California’s unions could use their power to deregulate the timber industry. Loggers have been driven out of California, relocating to states like Georgia, or nations like New Zealand, where the cost of operating is far less costly—not because labor in those places is cheaper, but because regulations are more reasonable. Imagine if California’s timber industry was revived, producing 6 billion board feet a year again, like they did in the 1990s? Imagine if sawmills were back, and framing lumber could be imported from Redding instead of from British Columbia. Imagine all those union jobs for loggers and mill workers, but at the same time— imagine the cost of lumber for homes costing a fraction of what it costs today in California.

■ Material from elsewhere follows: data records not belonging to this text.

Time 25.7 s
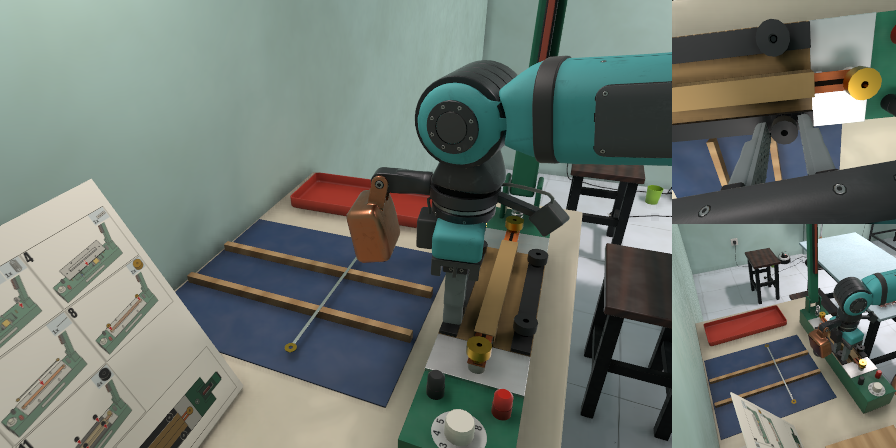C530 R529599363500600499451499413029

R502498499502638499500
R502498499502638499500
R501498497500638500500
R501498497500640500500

There are cases, as noted, where hundreds of thousands of union jobs can be created at the same time that the overall cost-of-living is lowered, because the jobs created are producing a long-term economic return. Water and transportation infrastructure, along with a revitalized logging industry, are examples of this. The high speed rail project as it is currently envisioned in California, on the other hand, has the precise opposite effect. It is a long-term economic drain.
California has created a regulatory environment that, in every way, has priced people out of the ability to make a living. Home prices are out of reach, because inadequate roads and supplies of water to facilitate home building, in addition to the price of lumber and other building materials, make the cost of homes far higher there than in other parts of the country. All of this can be fixed, and unions in California can take the lead in fixing it.
Lorena Gonzalez and the labor movement she is taking over must ask themselves: Do we want to continue on a path that suits our membership, but destroys opportunities for everyone else who is trying to run a small business or manage a household in California, or do we want to confront some tough questions and get out of our comfort zone?
Editor’s note: a version of this article first appeared on the website of the California Globe.